Q: In a multicultural and democratic society, how could we ban Muslim schools?
A: It depends how we weigh this problem of jihadism and terrorism. If we think it’s a chronic disease we have to live with, and I think that is actually the dominant opinion, people will take more trouble to look at what is going on in these schools and abolish them. If we think of these children as kids who, when they finish school, will be hostile to our society, then I can compile a whole host of arguments why they can and should be abolished.

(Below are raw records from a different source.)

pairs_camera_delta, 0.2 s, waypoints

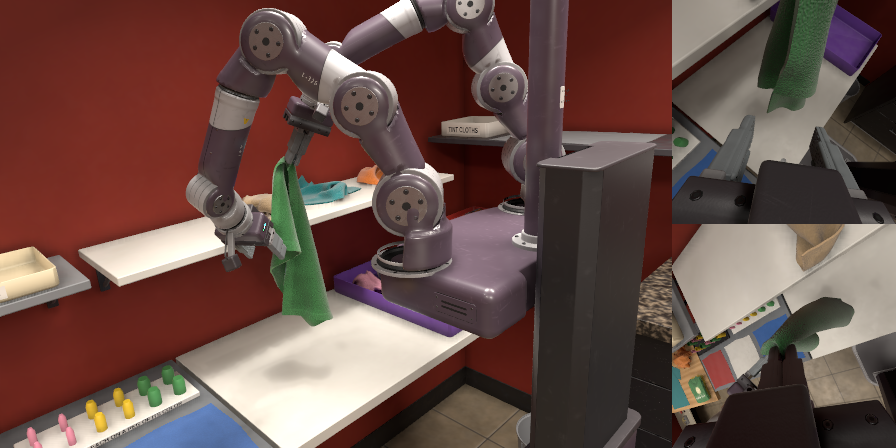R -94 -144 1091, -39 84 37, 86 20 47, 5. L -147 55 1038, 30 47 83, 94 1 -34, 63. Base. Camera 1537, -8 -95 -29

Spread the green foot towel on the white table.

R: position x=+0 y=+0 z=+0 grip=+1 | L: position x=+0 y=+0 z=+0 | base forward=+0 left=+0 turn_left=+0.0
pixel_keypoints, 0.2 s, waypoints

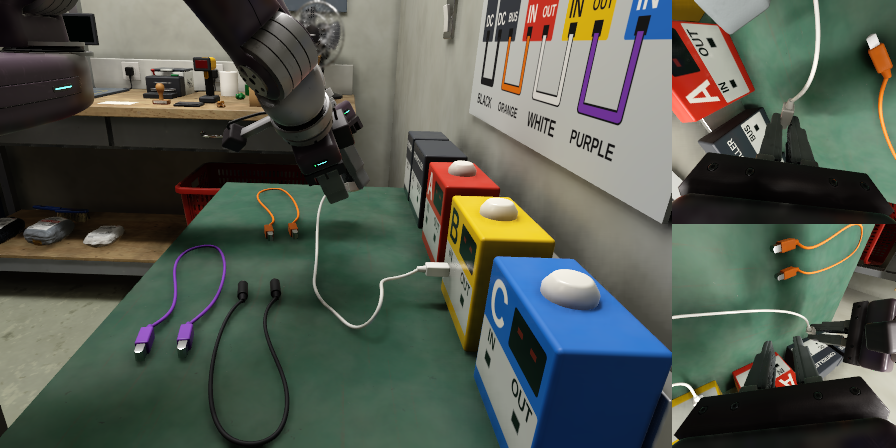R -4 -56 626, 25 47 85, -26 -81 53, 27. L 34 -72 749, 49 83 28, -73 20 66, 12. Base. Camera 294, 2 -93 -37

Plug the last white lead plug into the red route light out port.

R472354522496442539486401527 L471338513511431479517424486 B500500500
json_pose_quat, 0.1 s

Q: Let me ask a question you once posed. You said, “Western civilization is a celebration of life—everybody’s life, even your enemy’s life. So how can you be true to that morality and at the same time defend yourself against a very powerful enemy that seeks to destroy you?”
That is the big question for the open society today. We want to be distinct from closed societies, have less authoritarianism, allow people to make their own choices. And what we’re seeing now is that as far as that applies to an Islamic subset of society, there are other factors at work that are frightening. To have a whole generation of people just indoctrinated with this jidhadist mentality and for us to do nothing about it, and then every time there’s a terrorist attack, we panic—it’s not viable.